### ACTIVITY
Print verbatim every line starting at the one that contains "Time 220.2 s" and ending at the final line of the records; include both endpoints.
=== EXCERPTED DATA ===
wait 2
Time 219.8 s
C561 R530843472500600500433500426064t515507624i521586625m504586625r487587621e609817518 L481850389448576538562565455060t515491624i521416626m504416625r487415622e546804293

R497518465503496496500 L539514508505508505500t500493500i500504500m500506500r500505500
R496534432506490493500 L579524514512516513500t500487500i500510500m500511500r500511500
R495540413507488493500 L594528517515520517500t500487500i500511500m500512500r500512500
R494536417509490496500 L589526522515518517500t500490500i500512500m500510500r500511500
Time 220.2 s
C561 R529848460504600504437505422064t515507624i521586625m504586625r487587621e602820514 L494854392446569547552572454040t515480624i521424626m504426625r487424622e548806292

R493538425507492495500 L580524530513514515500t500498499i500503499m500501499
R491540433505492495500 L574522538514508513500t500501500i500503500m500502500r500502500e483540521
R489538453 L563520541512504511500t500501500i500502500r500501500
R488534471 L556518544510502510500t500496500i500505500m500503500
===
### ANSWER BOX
Time 220.2 s
C561 R529848460504600504437505422064t515507624i521586625m504586625r487587621e602820514 L494854392446569547552572454040t515480624i521424626m504426625r487424622e548806292

R493538425507492495500 L580524530513514515500t500498499i500503499m500501499
R491540433505492495500 L574522538514508513500t500501500i500503500m500502500r500502500e483540521
R489538453 L563520541512504511500t500501500i500502500r500501500
R488534471 L556518544510502510500t500496500i500505500m500503500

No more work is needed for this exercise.